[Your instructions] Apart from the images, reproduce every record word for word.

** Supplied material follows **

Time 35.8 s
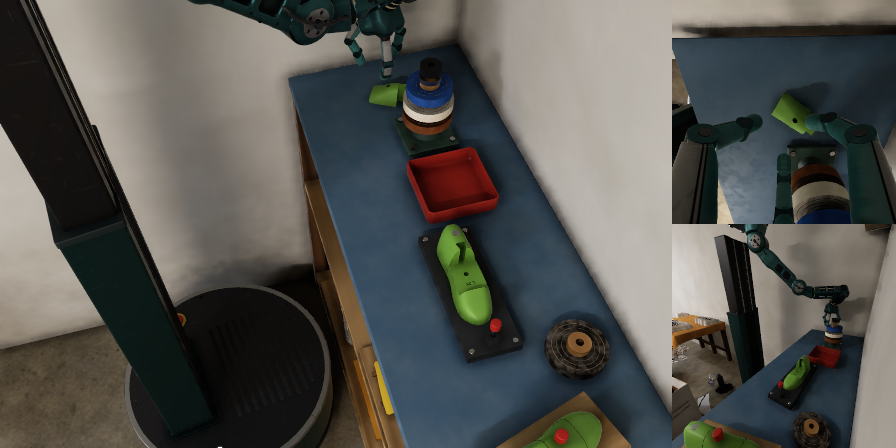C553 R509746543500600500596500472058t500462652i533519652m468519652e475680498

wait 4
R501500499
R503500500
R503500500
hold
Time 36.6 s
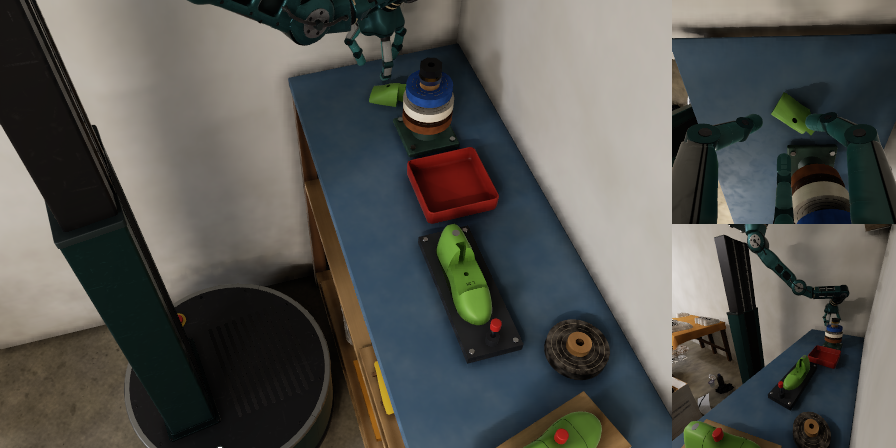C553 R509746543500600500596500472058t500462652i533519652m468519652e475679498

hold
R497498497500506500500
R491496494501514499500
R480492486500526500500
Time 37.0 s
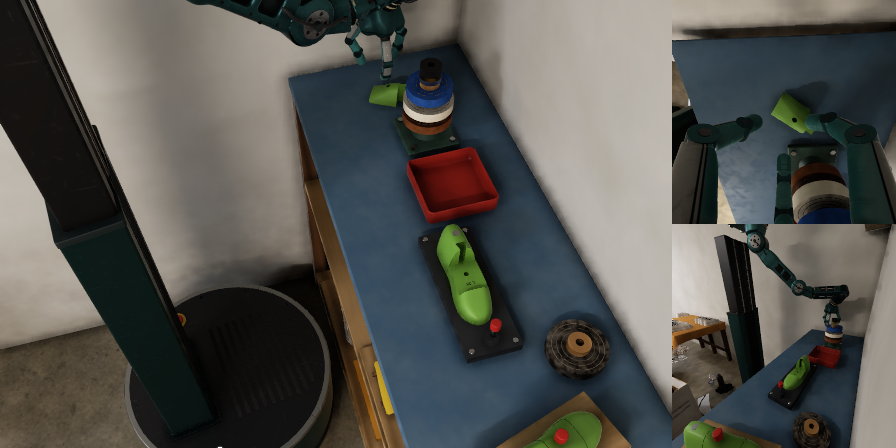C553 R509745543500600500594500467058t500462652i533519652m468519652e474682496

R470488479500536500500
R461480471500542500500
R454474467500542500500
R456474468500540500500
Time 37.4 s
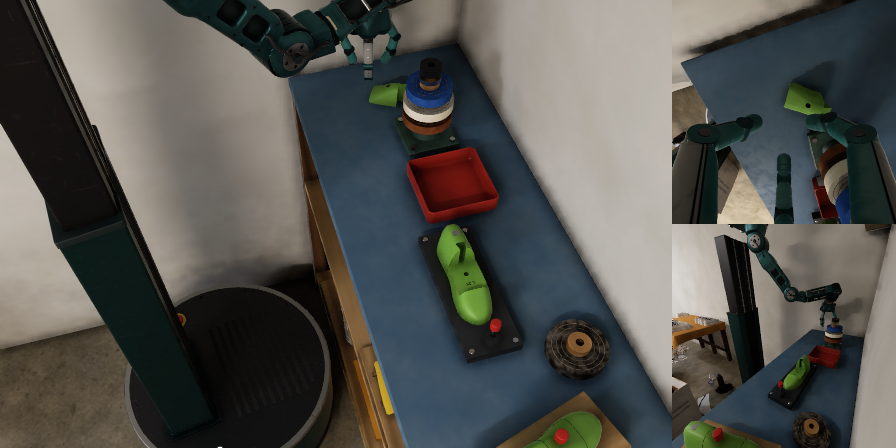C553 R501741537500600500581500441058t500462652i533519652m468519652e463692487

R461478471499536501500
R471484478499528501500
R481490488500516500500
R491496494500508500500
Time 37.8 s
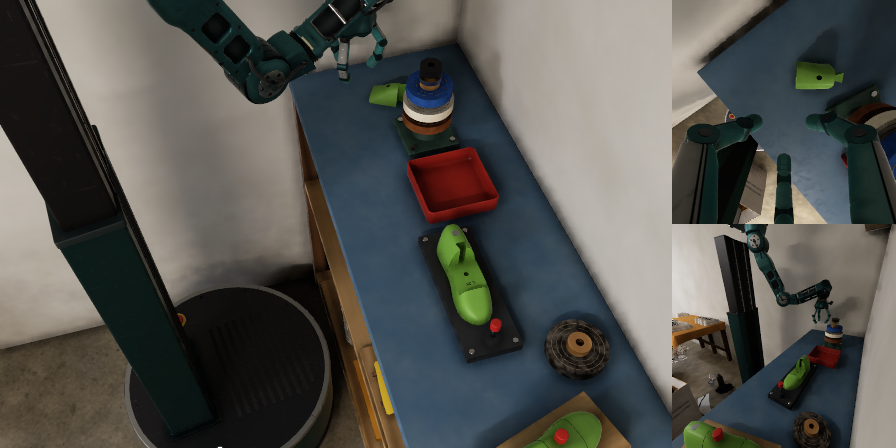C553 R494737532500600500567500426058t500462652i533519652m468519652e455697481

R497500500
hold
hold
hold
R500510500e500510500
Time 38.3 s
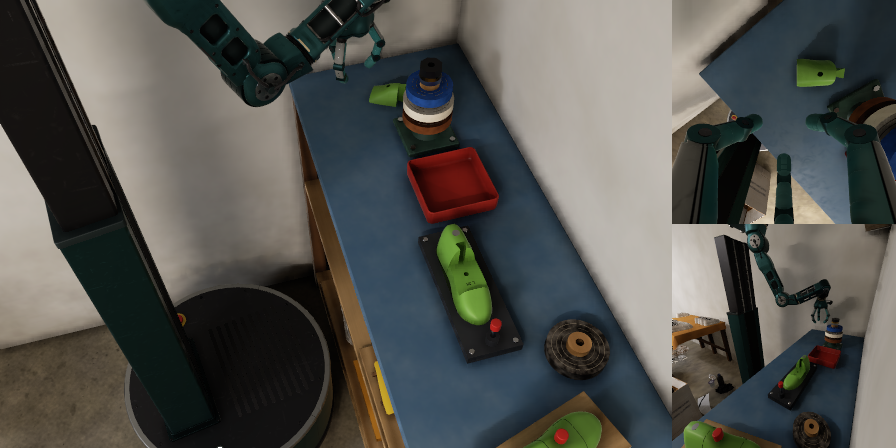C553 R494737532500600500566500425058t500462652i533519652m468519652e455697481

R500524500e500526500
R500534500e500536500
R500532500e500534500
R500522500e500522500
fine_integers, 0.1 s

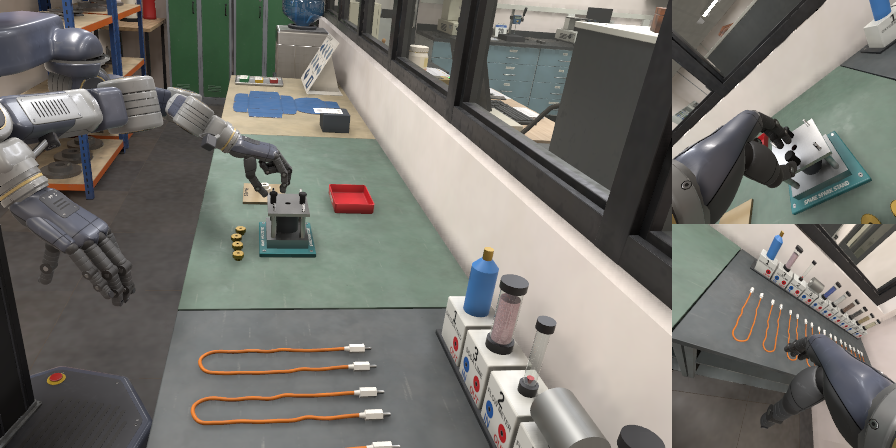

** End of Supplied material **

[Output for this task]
Time 35.8 s
C553 R509746543500600500596500472058t500462652i533519652m468519652e475680498

wait 4
R501500499
R503500500
R503500500
hold
Time 36.6 s
C553 R509746543500600500596500472058t500462652i533519652m468519652e475679498

hold
R497498497500506500500
R491496494501514499500
R480492486500526500500
Time 37.0 s
C553 R509745543500600500594500467058t500462652i533519652m468519652e474682496

R470488479500536500500
R461480471500542500500
R454474467500542500500
R456474468500540500500
Time 37.4 s
C553 R501741537500600500581500441058t500462652i533519652m468519652e463692487

R461478471499536501500
R471484478499528501500
R481490488500516500500
R491496494500508500500
Time 37.8 s
C553 R494737532500600500567500426058t500462652i533519652m468519652e455697481

R497500500
hold
hold
hold
R500510500e500510500
Time 38.3 s
C553 R494737532500600500566500425058t500462652i533519652m468519652e455697481

R500524500e500526500
R500534500e500536500
R500532500e500534500
R500522500e500522500
fine_integers, 0.1 s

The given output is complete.